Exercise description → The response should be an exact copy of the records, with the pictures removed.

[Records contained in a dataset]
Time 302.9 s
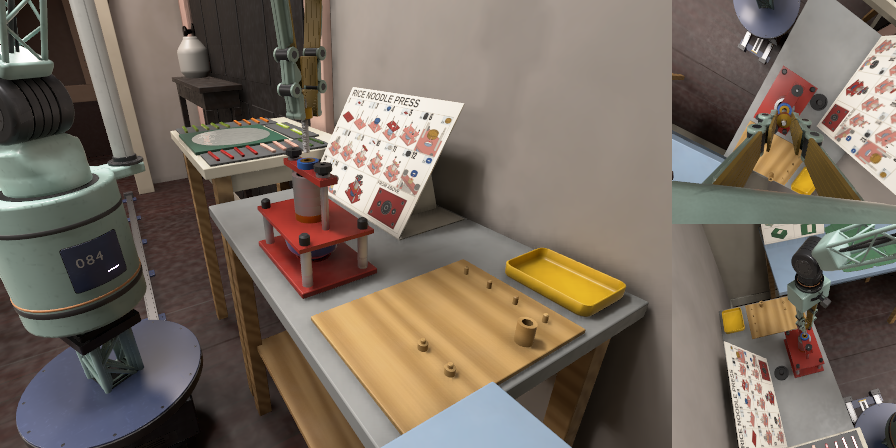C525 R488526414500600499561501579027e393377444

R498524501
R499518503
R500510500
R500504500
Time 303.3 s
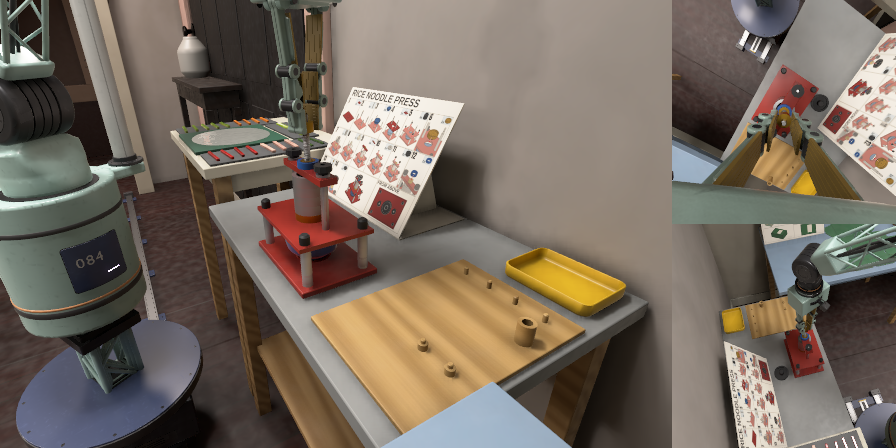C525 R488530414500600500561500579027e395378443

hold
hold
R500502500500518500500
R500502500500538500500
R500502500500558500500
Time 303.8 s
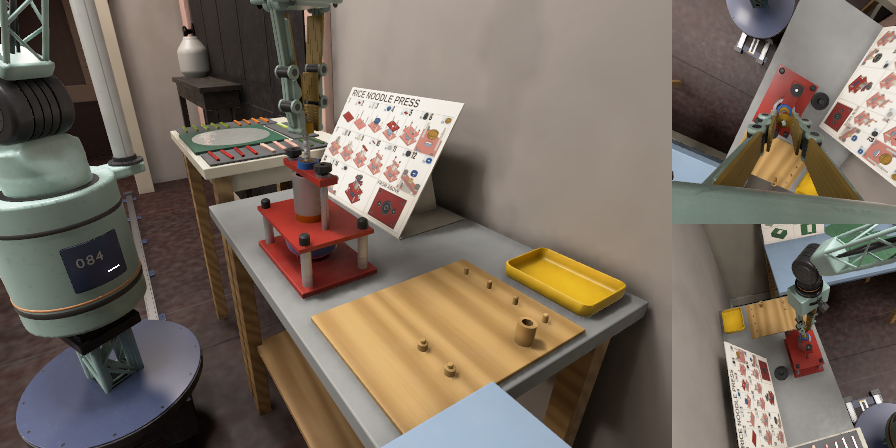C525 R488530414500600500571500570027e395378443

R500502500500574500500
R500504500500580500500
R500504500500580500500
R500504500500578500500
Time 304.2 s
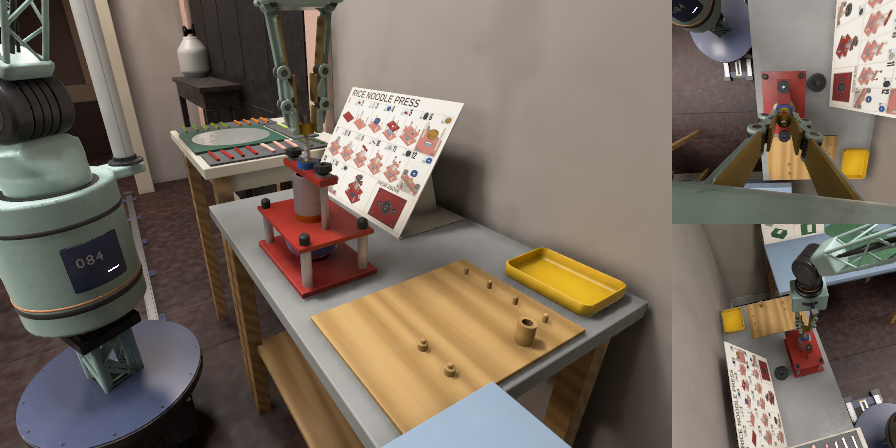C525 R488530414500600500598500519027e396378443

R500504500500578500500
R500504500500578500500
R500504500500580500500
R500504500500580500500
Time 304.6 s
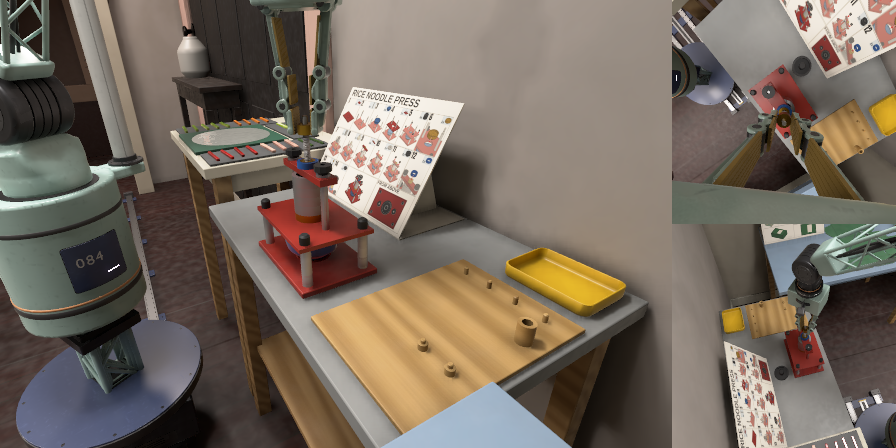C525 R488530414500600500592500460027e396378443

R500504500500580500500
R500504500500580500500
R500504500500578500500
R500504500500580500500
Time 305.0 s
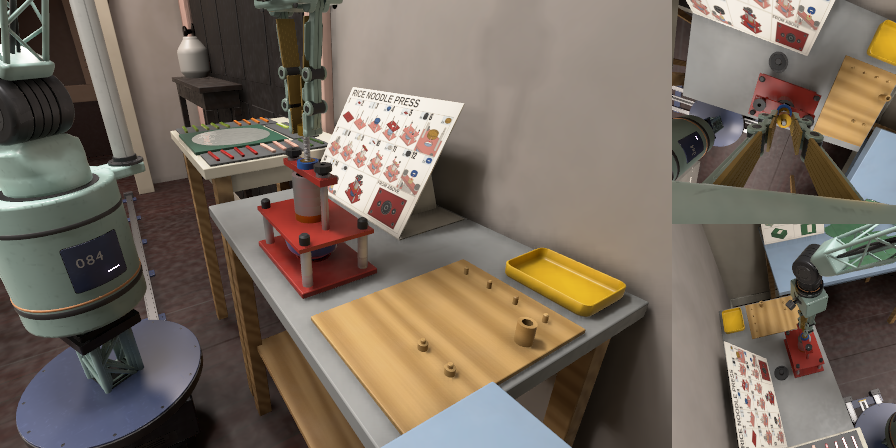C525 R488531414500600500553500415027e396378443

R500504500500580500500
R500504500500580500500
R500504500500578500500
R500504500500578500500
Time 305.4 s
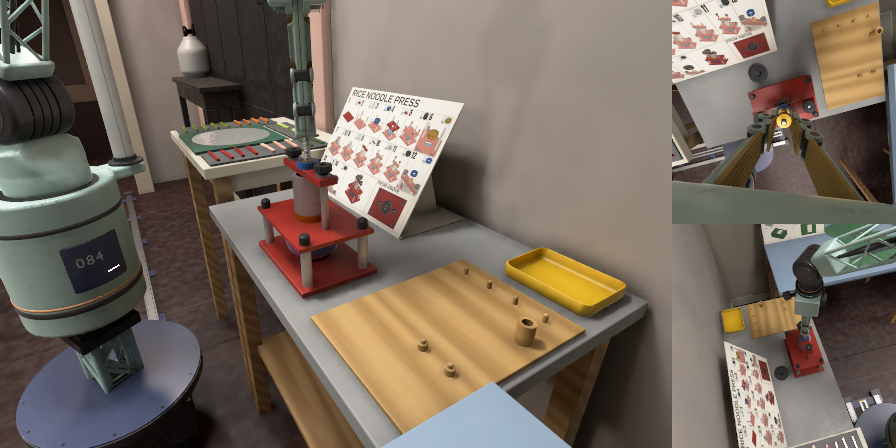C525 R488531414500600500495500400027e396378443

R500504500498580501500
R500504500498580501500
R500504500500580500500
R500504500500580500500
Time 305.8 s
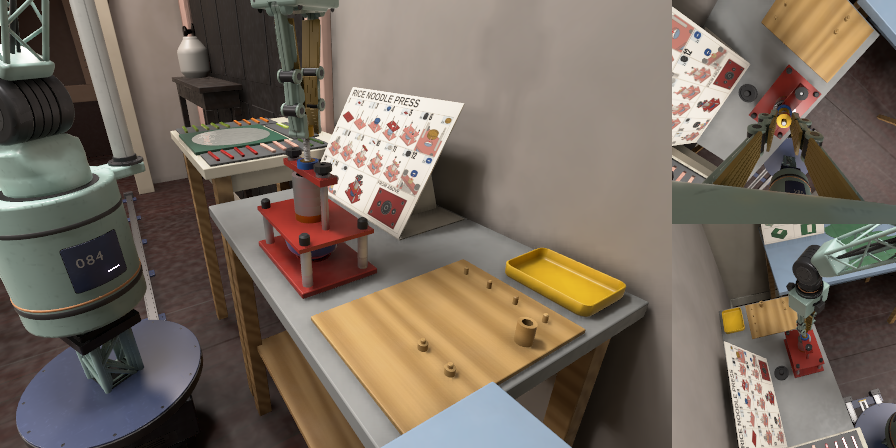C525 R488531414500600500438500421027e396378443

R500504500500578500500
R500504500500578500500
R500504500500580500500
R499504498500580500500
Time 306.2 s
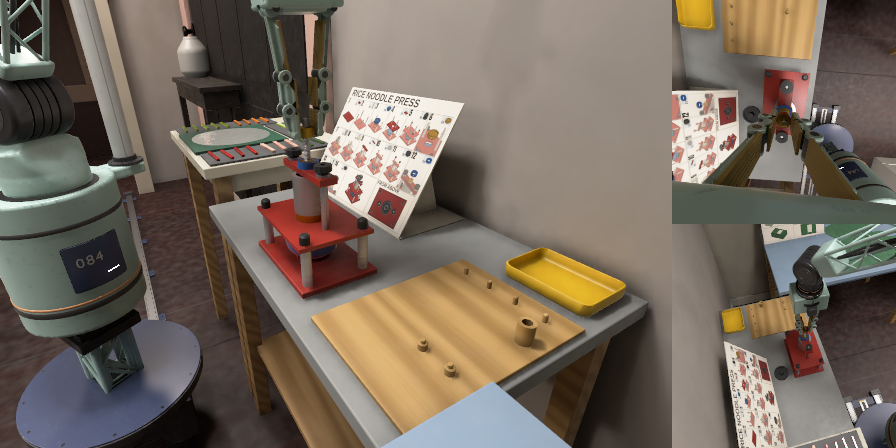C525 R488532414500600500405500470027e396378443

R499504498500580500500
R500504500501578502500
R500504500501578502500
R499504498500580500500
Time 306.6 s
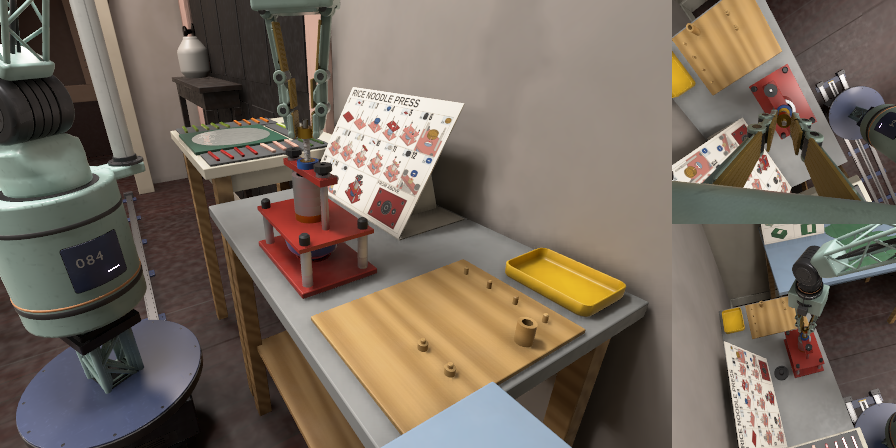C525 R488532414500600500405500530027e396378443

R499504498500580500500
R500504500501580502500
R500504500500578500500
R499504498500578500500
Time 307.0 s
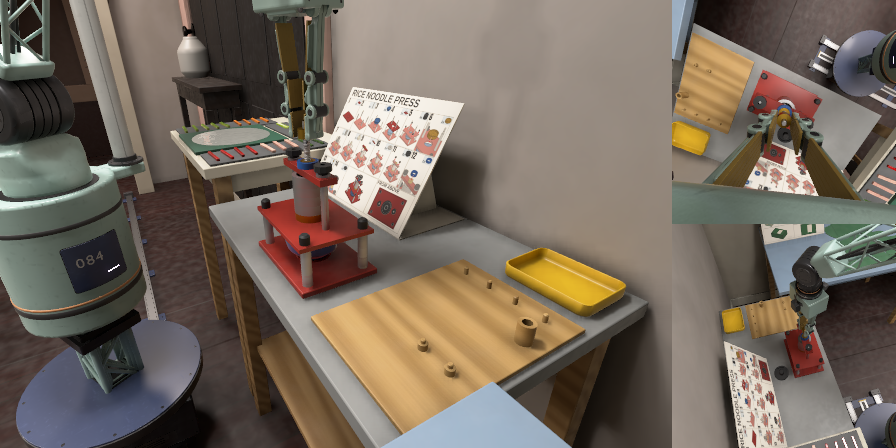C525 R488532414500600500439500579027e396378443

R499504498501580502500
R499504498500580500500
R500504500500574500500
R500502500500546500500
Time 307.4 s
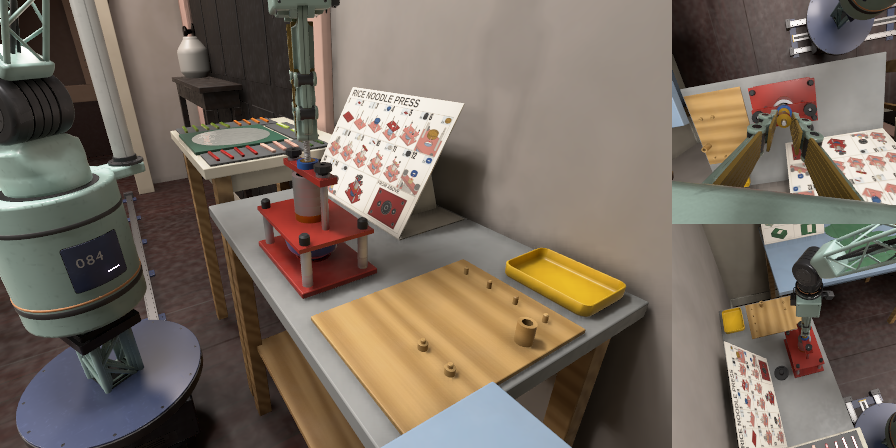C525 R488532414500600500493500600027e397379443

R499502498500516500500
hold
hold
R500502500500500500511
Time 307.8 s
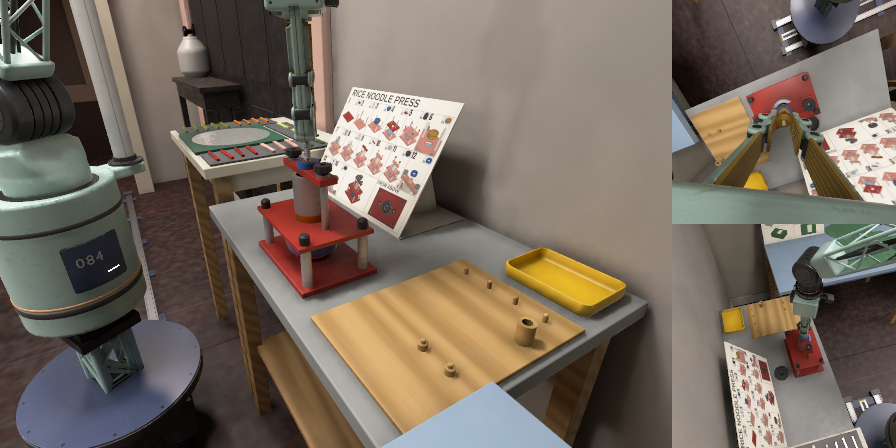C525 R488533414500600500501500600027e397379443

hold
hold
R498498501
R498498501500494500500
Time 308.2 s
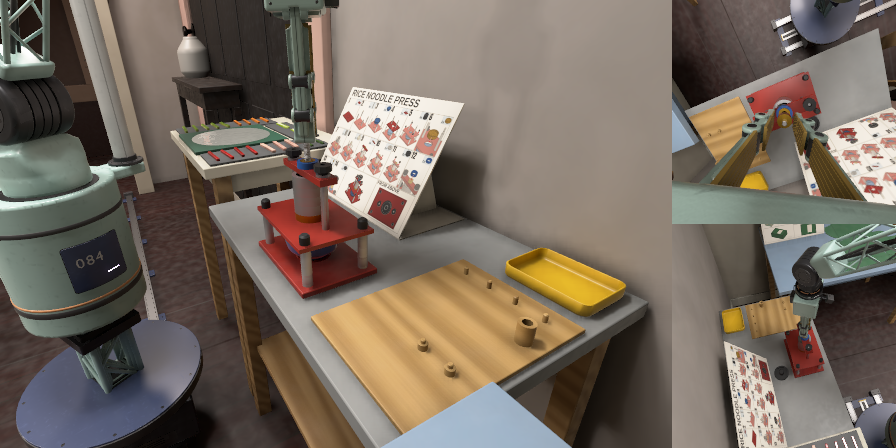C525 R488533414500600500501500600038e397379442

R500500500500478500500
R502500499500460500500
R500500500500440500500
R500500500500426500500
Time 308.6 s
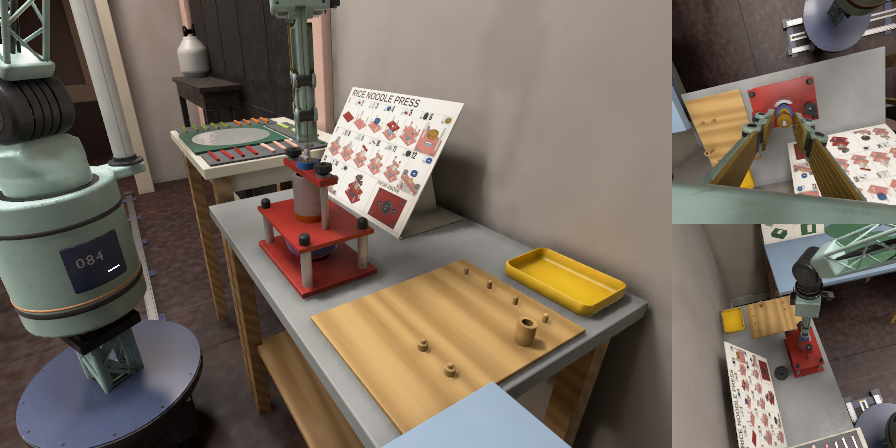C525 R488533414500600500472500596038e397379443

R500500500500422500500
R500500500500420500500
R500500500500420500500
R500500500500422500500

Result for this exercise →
Time 302.9 s
C525 R488526414500600499561501579027e393377444

R498524501
R499518503
R500510500
R500504500
Time 303.3 s
C525 R488530414500600500561500579027e395378443

hold
hold
R500502500500518500500
R500502500500538500500
R500502500500558500500
Time 303.8 s
C525 R488530414500600500571500570027e395378443

R500502500500574500500
R500504500500580500500
R500504500500580500500
R500504500500578500500
Time 304.2 s
C525 R488530414500600500598500519027e396378443

R500504500500578500500
R500504500500578500500
R500504500500580500500
R500504500500580500500
Time 304.6 s
C525 R488530414500600500592500460027e396378443

R500504500500580500500
R500504500500580500500
R500504500500578500500
R500504500500580500500
Time 305.0 s
C525 R488531414500600500553500415027e396378443

R500504500500580500500
R500504500500580500500
R500504500500578500500
R500504500500578500500
Time 305.4 s
C525 R488531414500600500495500400027e396378443

R500504500498580501500
R500504500498580501500
R500504500500580500500
R500504500500580500500
Time 305.8 s
C525 R488531414500600500438500421027e396378443

R500504500500578500500
R500504500500578500500
R500504500500580500500
R499504498500580500500
Time 306.2 s
C525 R488532414500600500405500470027e396378443

R499504498500580500500
R500504500501578502500
R500504500501578502500
R499504498500580500500
Time 306.6 s
C525 R488532414500600500405500530027e396378443

R499504498500580500500
R500504500501580502500
R500504500500578500500
R499504498500578500500
Time 307.0 s
C525 R488532414500600500439500579027e396378443

R499504498501580502500
R499504498500580500500
R500504500500574500500
R500502500500546500500
Time 307.4 s
C525 R488532414500600500493500600027e397379443

R499502498500516500500
hold
hold
R500502500500500500511
Time 307.8 s
C525 R488533414500600500501500600027e397379443

hold
hold
R498498501
R498498501500494500500
Time 308.2 s
C525 R488533414500600500501500600038e397379442

R500500500500478500500
R502500499500460500500
R500500500500440500500
R500500500500426500500
Time 308.6 s
C525 R488533414500600500472500596038e397379443

R500500500500422500500
R500500500500420500500
R500500500500420500500
R500500500500422500500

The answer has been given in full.